He didn’t tell them all the rest of it, and he didn’t tell them about the rocketing property taxes and late frost last spring, already known as the year the North Carolina Apple Festival had to beg fruit from Virginia.
Allison and Jason exchanged a nod, and then Allison spoke. “Luke, I don’t want to insult you, but you clean up pretty good as I recall, and what we really need to open is a good waiter.”

Luke shook his head, for a moment unable to swallow his mouthful of wine without laughing.

“We’re serious,” Allison said. “You can make a couple a hundred a night if business is as good as we hope. All you’d need are black pants, shirt, shoes, and to slick your hair back. Memorize the menu, and make people feel special.
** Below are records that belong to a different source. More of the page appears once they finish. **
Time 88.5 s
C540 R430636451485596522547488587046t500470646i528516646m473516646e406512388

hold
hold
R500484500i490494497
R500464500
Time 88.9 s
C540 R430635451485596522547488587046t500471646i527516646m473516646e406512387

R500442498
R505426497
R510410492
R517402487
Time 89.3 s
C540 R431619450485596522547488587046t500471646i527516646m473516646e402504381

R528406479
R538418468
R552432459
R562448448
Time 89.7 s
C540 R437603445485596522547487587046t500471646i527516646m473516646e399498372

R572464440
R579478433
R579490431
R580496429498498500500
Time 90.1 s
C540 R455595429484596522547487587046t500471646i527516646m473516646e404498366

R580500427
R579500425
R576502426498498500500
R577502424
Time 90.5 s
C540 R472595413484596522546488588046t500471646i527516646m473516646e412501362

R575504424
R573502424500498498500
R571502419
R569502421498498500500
It’s easy for someone like you, but we haven’t come across anyone we can trust to speak correctly and not be a meth-head. Trust me, there’s a reason some of these people around here are out of work.”
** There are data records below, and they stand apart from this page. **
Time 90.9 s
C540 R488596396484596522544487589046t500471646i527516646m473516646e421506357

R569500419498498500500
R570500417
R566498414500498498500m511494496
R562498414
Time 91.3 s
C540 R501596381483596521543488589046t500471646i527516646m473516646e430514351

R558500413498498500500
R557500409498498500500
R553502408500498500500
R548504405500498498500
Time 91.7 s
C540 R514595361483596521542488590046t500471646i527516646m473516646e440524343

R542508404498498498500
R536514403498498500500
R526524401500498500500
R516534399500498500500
“Can I ask you why you picked Tryon instead of a big city somewhere? Or there’s a lot of bistro places opening up in Hendersonville, even just up in Saluda.”

“Exactly. There isn’t a place like this here, despite the population influx and it’s new, well, appetites,” Allison said. “Plus, you know, my parents. We’re staying with them while we make a go of it, helping them out some with the horses. You heard about Joe, right?” She paused for Luke to say he hadn’t.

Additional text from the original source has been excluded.